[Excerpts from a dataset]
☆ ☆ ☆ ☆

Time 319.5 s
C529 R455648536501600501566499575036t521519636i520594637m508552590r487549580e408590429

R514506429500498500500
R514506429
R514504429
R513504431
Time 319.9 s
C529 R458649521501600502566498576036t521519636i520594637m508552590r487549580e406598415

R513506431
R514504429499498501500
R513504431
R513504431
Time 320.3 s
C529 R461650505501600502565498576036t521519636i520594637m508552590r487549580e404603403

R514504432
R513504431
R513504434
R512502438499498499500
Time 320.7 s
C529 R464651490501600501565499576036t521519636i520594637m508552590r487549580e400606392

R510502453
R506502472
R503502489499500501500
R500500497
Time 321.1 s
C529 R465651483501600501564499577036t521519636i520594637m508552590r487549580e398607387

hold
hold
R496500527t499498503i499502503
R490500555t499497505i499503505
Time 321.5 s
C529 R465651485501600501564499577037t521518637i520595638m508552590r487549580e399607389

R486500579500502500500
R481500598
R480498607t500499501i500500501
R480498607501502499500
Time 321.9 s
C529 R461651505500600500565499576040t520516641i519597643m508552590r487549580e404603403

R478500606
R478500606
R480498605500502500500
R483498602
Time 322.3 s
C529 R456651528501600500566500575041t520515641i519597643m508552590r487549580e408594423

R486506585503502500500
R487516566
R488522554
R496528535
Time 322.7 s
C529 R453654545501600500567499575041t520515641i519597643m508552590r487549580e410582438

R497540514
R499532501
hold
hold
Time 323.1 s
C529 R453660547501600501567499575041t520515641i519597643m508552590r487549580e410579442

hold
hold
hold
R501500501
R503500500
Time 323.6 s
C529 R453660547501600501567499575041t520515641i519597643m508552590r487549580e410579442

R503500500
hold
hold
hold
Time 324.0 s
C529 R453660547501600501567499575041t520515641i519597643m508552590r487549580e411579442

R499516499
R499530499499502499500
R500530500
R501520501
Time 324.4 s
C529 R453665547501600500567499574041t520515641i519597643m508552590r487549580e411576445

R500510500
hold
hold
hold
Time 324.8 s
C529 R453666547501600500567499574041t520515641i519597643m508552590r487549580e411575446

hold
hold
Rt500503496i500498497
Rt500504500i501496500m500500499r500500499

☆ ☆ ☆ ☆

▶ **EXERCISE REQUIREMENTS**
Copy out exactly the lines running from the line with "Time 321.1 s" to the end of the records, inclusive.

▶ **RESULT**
Time 321.1 s
C529 R465651483501600501564499577036t521519636i520594637m508552590r487549580e398607387

hold
hold
R496500527t499498503i499502503
R490500555t499497505i499503505
Time 321.5 s
C529 R465651485501600501564499577037t521518637i520595638m508552590r487549580e399607389

R486500579500502500500
R481500598
R480498607t500499501i500500501
R480498607501502499500
Time 321.9 s
C529 R461651505500600500565499576040t520516641i519597643m508552590r487549580e404603403

R478500606
R478500606
R480498605500502500500
R483498602
Time 322.3 s
C529 R456651528501600500566500575041t520515641i519597643m508552590r487549580e408594423

R486506585503502500500
R487516566
R488522554
R496528535
Time 322.7 s
C529 R453654545501600500567499575041t520515641i519597643m508552590r487549580e410582438

R497540514
R499532501
hold
hold
Time 323.1 s
C529 R453660547501600501567499575041t520515641i519597643m508552590r487549580e410579442

hold
hold
hold
R501500501
R503500500
Time 323.6 s
C529 R453660547501600501567499575041t520515641i519597643m508552590r487549580e410579442

R503500500
hold
hold
hold
Time 324.0 s
C529 R453660547501600501567499575041t520515641i519597643m508552590r487549580e411579442

R499516499
R499530499499502499500
R500530500
R501520501
Time 324.4 s
C529 R453665547501600500567499574041t520515641i519597643m508552590r487549580e411576445

R500510500
hold
hold
hold
Time 324.8 s
C529 R453666547501600500567499574041t520515641i519597643m508552590r487549580e411575446

hold
hold
Rt500503496i500498497
Rt500504500i501496500m500500499r500500499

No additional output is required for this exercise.